5. Transport module: RMC|Transport

RMC|Transport is a module within the RMC model family focused on the transportation sector, designed to analyze supply-demand dynamics, technology and energy mix, carbon emissions, and other impacts (such as critical metal demand) during the low-carbon transition of China’s transportation sector. Different from the main RMC model, the transportation module employs a stock-flow system dynamics approach. Its geographical coverage includes 31 provincial-level administrative units in mainland China. It incorporates, in a bottom-up manner, major key technological information, energy consumption and GHG emissions relevant to the transportation sector, and has been calibrated based on historical data for vehicle stocks, activity levels, and technology costs.

5.1. Model structure

As shown in Fig. 5-1, RMC|Transport primarily covers the road transport sector (with future extensions planned for shipping, rail, and other transport sectors). This includes private vehicles, commercial vehicles, public service vehicles, and other road transport. The energy types considered in the model include gasoline, diesel, electricity, hydrogen, natural gas, and other alternative fuels.

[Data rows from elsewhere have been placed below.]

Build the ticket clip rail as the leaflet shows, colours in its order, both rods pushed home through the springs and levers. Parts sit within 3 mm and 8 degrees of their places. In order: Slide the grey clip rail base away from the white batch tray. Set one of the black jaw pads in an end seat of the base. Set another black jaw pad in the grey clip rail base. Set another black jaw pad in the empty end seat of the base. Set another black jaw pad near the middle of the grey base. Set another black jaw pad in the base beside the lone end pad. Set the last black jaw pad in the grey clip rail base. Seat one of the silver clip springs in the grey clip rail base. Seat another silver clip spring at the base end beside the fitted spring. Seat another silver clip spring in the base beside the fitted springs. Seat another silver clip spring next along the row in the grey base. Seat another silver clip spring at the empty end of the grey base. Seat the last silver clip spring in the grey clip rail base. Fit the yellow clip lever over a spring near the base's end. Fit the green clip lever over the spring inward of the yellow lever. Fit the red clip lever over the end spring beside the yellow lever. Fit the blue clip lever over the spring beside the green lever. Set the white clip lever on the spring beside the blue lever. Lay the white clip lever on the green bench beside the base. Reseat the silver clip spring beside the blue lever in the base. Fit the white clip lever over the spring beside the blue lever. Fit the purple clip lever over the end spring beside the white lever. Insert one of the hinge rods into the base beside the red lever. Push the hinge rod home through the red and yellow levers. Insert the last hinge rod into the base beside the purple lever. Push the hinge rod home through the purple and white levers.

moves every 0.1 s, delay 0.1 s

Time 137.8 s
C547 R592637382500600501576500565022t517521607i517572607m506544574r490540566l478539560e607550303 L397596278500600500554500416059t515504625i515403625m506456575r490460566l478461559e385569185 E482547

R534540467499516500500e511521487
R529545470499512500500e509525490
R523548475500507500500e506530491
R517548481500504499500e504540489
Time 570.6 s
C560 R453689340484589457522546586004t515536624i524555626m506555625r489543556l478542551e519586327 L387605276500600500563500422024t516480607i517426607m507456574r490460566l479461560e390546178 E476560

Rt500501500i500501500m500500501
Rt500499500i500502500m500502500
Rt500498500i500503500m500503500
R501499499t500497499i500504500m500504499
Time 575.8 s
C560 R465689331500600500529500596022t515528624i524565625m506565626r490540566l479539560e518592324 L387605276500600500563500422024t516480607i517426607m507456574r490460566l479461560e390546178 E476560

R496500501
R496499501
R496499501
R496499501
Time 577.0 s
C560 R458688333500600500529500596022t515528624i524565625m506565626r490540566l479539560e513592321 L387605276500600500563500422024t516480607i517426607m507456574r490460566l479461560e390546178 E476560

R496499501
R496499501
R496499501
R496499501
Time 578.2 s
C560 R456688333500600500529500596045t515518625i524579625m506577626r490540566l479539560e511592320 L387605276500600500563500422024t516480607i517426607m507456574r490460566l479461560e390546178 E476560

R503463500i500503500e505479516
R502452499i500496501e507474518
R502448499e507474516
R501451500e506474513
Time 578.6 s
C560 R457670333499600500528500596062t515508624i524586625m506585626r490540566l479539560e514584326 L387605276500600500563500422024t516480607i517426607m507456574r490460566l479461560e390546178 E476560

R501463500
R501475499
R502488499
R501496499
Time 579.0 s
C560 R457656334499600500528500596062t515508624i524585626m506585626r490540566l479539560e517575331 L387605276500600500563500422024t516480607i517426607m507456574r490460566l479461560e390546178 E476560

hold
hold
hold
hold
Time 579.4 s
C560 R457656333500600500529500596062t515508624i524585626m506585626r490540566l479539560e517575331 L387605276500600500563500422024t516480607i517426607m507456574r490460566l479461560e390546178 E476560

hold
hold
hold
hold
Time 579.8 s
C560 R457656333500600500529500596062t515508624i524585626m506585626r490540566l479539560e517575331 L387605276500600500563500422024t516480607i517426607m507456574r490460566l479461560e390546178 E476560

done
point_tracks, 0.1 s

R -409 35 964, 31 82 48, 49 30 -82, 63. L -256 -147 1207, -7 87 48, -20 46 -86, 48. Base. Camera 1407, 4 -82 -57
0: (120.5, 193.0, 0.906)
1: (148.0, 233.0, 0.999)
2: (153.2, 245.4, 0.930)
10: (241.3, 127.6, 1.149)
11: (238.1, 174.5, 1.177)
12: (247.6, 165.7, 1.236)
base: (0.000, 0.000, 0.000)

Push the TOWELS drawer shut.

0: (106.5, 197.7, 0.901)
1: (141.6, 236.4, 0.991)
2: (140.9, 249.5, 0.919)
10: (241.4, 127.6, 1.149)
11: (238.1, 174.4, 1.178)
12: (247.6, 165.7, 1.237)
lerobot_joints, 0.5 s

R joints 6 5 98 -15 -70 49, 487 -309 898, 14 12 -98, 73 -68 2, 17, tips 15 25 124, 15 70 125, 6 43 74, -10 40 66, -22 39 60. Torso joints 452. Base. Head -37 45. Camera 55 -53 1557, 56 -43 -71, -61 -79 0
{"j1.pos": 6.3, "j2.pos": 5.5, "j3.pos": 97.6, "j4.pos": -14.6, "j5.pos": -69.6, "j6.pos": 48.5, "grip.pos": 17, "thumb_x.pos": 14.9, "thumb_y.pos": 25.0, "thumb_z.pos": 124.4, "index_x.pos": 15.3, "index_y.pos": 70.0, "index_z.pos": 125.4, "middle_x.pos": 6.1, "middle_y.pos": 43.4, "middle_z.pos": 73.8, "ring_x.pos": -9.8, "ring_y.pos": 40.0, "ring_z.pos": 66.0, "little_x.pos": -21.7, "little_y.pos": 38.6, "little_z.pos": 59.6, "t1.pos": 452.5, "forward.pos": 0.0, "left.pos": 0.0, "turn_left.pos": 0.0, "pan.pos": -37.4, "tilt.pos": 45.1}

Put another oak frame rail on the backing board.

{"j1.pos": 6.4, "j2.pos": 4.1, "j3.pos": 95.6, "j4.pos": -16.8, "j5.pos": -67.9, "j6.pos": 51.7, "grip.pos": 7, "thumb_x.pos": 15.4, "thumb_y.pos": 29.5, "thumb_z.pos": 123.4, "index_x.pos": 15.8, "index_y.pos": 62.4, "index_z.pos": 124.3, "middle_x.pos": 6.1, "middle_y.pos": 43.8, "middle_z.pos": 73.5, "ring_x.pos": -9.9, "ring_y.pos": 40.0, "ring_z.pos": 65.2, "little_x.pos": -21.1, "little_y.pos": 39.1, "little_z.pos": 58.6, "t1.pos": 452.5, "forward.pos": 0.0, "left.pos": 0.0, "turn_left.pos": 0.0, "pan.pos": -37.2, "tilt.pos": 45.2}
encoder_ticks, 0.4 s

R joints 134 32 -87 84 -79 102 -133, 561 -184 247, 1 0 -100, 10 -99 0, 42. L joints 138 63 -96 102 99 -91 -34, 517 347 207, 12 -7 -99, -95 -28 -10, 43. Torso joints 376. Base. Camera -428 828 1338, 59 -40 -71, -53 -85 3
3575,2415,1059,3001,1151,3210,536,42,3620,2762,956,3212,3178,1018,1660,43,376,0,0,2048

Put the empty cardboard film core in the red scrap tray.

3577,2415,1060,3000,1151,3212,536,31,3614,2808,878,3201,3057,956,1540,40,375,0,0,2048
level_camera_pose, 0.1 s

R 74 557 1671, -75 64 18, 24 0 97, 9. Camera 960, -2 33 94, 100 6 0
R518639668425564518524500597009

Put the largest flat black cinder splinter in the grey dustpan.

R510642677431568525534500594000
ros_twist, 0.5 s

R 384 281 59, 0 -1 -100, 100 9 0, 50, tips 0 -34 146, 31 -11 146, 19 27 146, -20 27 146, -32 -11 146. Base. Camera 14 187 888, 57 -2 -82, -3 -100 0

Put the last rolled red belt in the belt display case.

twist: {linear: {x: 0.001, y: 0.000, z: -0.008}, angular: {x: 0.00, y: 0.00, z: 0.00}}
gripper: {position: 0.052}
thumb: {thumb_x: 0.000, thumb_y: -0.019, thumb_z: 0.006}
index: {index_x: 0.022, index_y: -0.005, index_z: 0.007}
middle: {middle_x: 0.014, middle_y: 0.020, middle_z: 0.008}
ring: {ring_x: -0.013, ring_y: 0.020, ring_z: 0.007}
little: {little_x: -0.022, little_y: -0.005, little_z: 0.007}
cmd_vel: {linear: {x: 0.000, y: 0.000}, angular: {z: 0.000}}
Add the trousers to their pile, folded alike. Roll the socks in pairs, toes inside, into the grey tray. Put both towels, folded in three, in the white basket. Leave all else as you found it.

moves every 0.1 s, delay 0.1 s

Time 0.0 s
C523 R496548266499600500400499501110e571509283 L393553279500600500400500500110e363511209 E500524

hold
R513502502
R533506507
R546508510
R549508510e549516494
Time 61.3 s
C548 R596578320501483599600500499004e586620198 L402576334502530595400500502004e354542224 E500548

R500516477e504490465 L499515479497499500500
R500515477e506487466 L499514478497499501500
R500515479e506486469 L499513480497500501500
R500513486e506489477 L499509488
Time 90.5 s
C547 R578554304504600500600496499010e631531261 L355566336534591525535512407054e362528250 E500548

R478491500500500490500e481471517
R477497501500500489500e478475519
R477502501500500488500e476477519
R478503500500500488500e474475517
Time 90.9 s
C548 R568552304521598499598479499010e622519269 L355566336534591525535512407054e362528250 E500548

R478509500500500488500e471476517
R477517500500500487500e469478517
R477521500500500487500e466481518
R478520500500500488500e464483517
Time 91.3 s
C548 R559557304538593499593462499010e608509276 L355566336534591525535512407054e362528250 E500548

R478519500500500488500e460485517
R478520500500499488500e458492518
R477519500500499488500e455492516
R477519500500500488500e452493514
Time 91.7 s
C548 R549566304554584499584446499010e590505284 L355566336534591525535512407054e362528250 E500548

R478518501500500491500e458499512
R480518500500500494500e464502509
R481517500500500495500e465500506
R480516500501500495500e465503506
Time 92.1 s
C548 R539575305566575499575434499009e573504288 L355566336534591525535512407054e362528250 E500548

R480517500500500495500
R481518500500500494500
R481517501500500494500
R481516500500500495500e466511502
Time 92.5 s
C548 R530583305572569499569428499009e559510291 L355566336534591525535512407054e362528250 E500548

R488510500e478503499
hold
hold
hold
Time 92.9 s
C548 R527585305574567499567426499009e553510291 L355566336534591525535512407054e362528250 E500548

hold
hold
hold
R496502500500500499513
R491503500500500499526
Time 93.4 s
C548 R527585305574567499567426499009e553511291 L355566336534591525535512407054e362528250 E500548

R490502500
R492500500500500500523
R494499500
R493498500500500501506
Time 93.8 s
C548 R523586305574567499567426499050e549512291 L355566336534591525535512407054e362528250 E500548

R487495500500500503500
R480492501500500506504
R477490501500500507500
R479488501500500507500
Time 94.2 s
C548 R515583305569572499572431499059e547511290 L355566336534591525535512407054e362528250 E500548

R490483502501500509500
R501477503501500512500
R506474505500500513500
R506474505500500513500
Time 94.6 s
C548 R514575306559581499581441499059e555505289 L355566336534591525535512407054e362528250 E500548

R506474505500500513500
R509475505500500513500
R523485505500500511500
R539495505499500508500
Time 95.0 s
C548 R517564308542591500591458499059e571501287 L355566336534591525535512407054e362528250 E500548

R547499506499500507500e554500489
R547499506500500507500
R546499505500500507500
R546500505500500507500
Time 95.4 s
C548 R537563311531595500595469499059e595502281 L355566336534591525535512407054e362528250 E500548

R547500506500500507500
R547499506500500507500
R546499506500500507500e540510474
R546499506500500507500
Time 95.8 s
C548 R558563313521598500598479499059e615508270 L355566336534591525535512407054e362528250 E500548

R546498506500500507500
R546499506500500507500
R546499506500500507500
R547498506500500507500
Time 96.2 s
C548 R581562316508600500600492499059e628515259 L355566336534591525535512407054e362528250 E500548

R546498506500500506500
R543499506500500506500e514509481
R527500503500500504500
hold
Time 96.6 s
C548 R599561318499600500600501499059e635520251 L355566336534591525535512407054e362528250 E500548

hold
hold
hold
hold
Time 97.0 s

Fig. 5-1: Modeled road transport sector.

5.2. Modelling vehicle stocks and flows

The model utilizes a system dynamics approach to analyze the stock-flow relationships of private passenger cars. Let \(V_{f,c,a}(t)\) denote the stock of private passenger cars in year \(t\), with fuel type \(f\), vehicle type \(c\), and vehicle age \(a\). Aggregating over age groups gives \(V_{f,c}(t)=\sum_{a=0}^A V_{f,c,a}(t)\). The total stock \(N(t)\) is defined as the sum of stocks across all fuel-body type combinations, i.e., \(N(t)=\sum_{f,c}V_{f,c}(t)\).

Denoting the new registrations of private passenger cars in year t as \(n_{f,c}(t)\), and the number of vehicles retired due to reaching end-of-life as \(r_{f,c,a} (t)\), the stock-flow relationship is expressed as:

\[ \Delta V_{f,c}(t)=n_{f,c} (t)-\sum_{a=0}^A r_{f,c,a} (t) \tag{5-1} \]

where the retirements satisfy:

\[ r_{f,c,a}(t)=\alpha_{f,c,a} (t)\cdot V_{f,c,a} (t)\tag{5-2} \]

Here, \(\alpha_{f,c,a}(t)\in[0,1)\) is the retirement risk coefficient for the specific vehicle type.

The national per capita private passenger car stock \(\bar{N}(t)\) follows a GDP-enhanced Gompertz curve:

\[ \bar{N}(t)=\gamma_{max}\cdot \text{exp}(-K\cdot \text{exp}(-B\cdot G(t)))+\theta\cdot \bar{N}(t-1)\tag{5-3} \]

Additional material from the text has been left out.